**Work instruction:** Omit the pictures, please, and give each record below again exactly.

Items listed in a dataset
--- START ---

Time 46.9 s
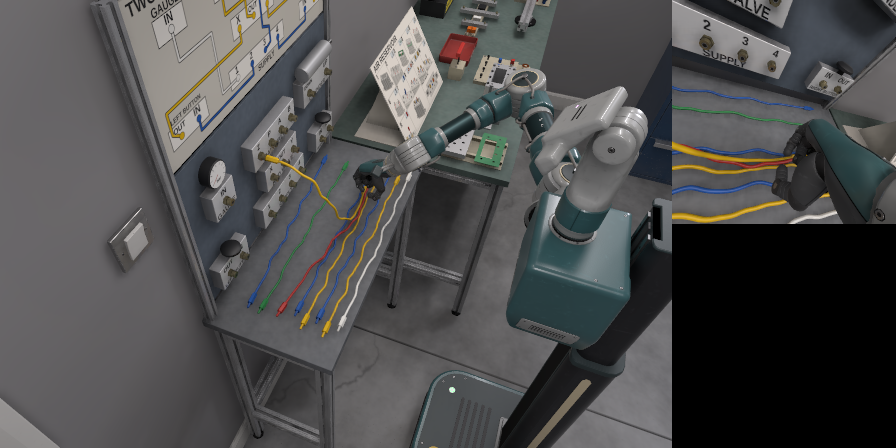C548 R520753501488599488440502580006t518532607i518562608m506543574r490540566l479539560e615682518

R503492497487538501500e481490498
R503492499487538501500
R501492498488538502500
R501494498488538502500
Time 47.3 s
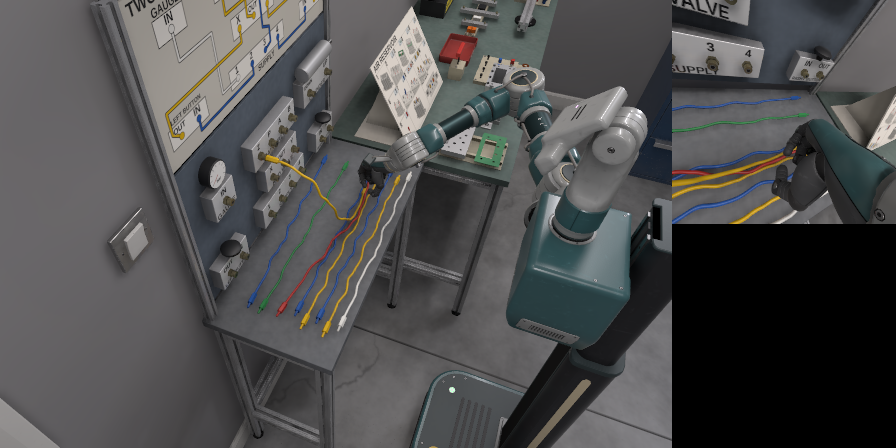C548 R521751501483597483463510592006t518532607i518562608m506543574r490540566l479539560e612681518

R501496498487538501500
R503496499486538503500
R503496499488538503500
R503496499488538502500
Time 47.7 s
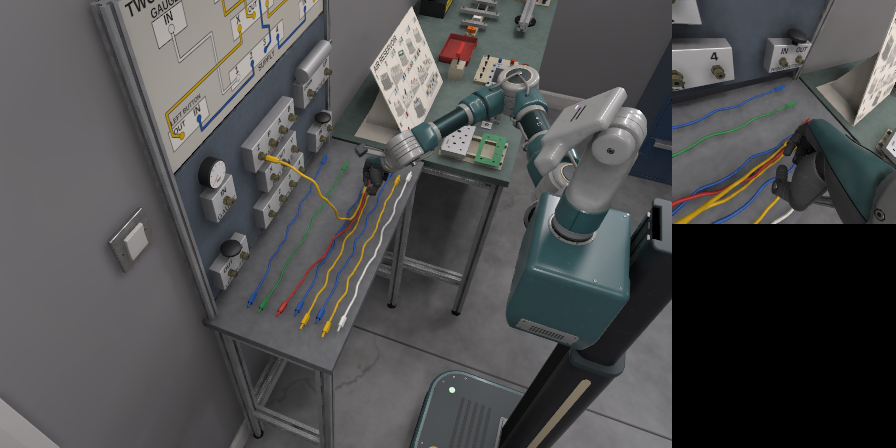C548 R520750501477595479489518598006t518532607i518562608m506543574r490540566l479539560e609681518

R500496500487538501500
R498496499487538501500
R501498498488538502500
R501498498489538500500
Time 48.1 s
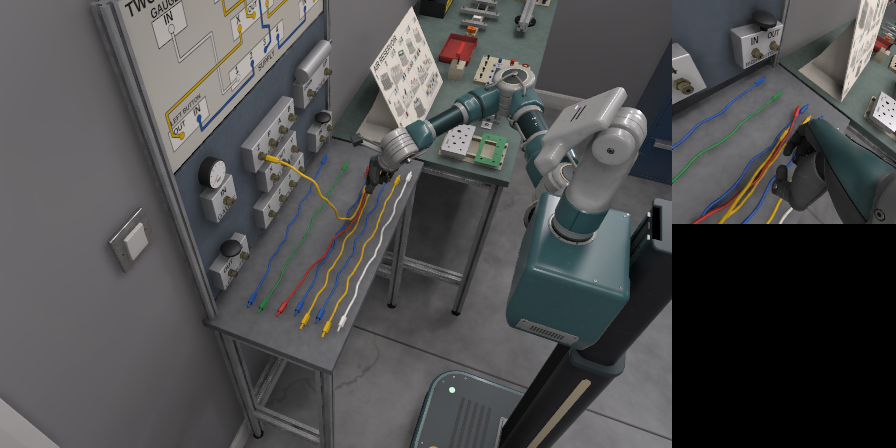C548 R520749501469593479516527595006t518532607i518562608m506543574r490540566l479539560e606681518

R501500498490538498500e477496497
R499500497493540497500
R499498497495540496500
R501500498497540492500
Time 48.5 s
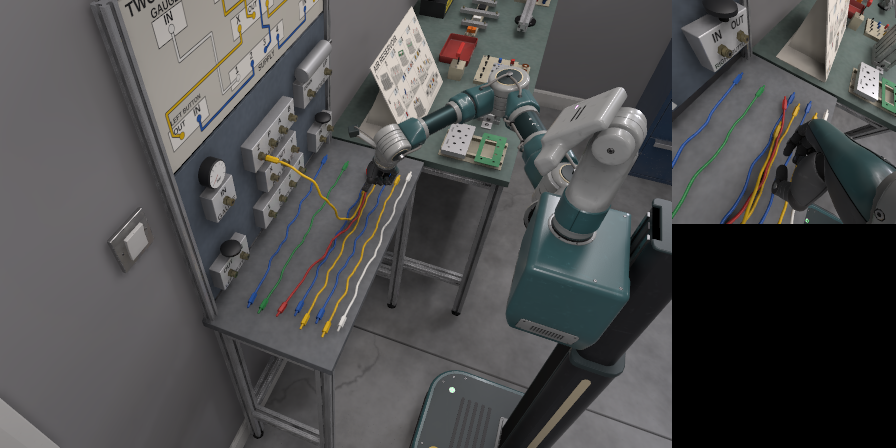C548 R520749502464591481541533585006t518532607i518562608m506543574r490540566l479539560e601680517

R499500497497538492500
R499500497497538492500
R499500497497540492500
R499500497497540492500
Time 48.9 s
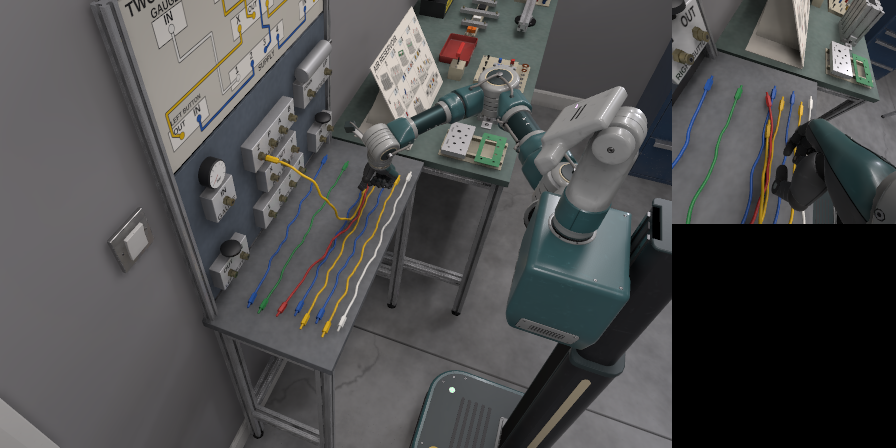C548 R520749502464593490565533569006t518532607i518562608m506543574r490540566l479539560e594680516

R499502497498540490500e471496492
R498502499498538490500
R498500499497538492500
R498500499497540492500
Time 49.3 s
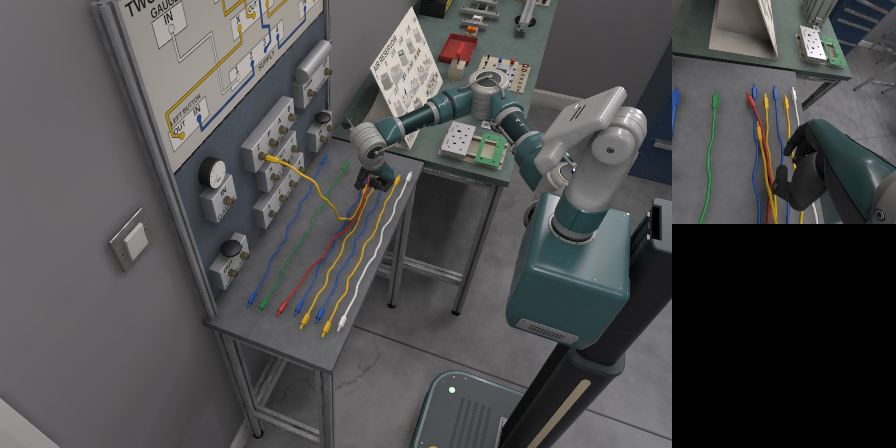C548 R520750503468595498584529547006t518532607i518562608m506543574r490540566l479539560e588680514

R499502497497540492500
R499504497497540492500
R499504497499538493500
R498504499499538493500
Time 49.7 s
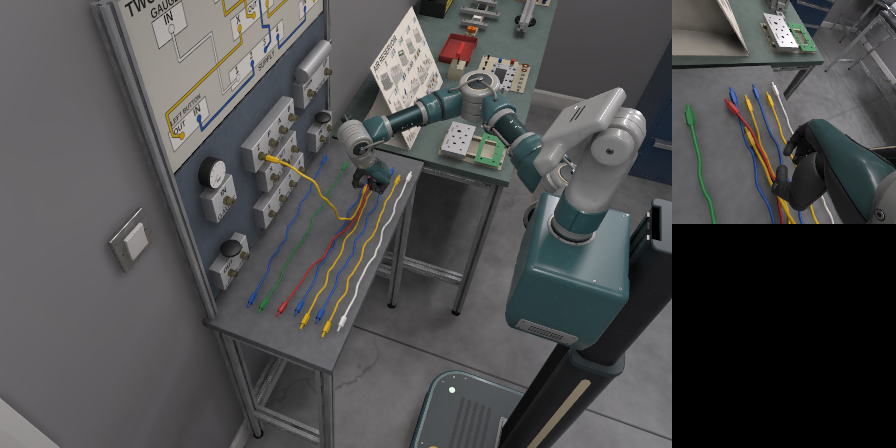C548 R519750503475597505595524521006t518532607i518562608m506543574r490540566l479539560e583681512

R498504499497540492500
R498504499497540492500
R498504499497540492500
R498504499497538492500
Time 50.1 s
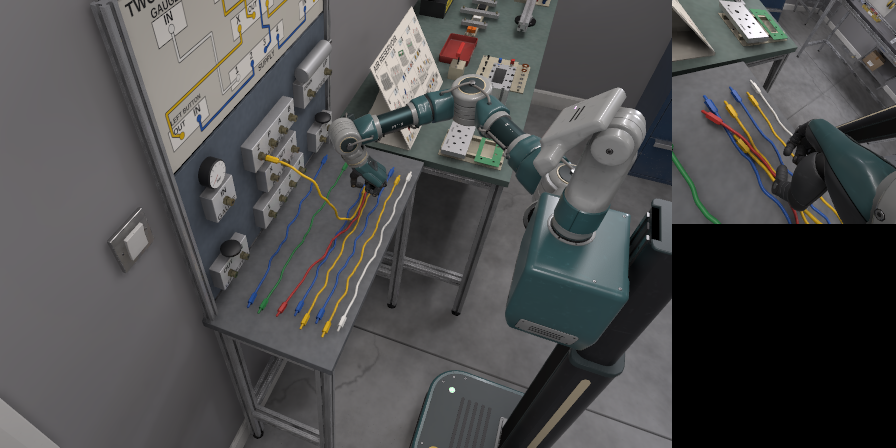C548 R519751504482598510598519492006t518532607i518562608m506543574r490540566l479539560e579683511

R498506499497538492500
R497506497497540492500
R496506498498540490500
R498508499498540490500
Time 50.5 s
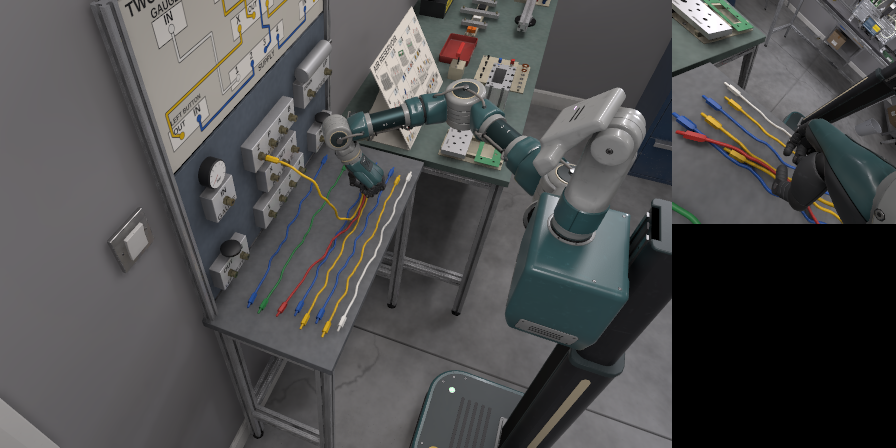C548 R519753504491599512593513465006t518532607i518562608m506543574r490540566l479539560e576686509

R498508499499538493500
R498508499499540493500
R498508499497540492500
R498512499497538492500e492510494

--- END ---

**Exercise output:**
Time 46.9 s
C548 R520753501488599488440502580006t518532607i518562608m506543574r490540566l479539560e615682518

R503492497487538501500e481490498
R503492499487538501500
R501492498488538502500
R501494498488538502500
Time 47.3 s
C548 R521751501483597483463510592006t518532607i518562608m506543574r490540566l479539560e612681518

R501496498487538501500
R503496499486538503500
R503496499488538503500
R503496499488538502500
Time 47.7 s
C548 R520750501477595479489518598006t518532607i518562608m506543574r490540566l479539560e609681518

R500496500487538501500
R498496499487538501500
R501498498488538502500
R501498498489538500500
Time 48.1 s
C548 R520749501469593479516527595006t518532607i518562608m506543574r490540566l479539560e606681518

R501500498490538498500e477496497
R499500497493540497500
R499498497495540496500
R501500498497540492500
Time 48.5 s
C548 R520749502464591481541533585006t518532607i518562608m506543574r490540566l479539560e601680517

R499500497497538492500
R499500497497538492500
R499500497497540492500
R499500497497540492500
Time 48.9 s
C548 R520749502464593490565533569006t518532607i518562608m506543574r490540566l479539560e594680516

R499502497498540490500e471496492
R498502499498538490500
R498500499497538492500
R498500499497540492500
Time 49.3 s
C548 R520750503468595498584529547006t518532607i518562608m506543574r490540566l479539560e588680514

R499502497497540492500
R499504497497540492500
R499504497499538493500
R498504499499538493500
Time 49.7 s
C548 R519750503475597505595524521006t518532607i518562608m506543574r490540566l479539560e583681512

R498504499497540492500
R498504499497540492500
R498504499497540492500
R498504499497538492500
Time 50.1 s
C548 R519751504482598510598519492006t518532607i518562608m506543574r490540566l479539560e579683511

R498506499497538492500
R497506497497540492500
R496506498498540490500
R498508499498540490500
Time 50.5 s
C548 R519753504491599512593513465006t518532607i518562608m506543574r490540566l479539560e576686509

R498508499499538493500
R498508499499540493500
R498508499497540492500
R498512499497538492500e492510494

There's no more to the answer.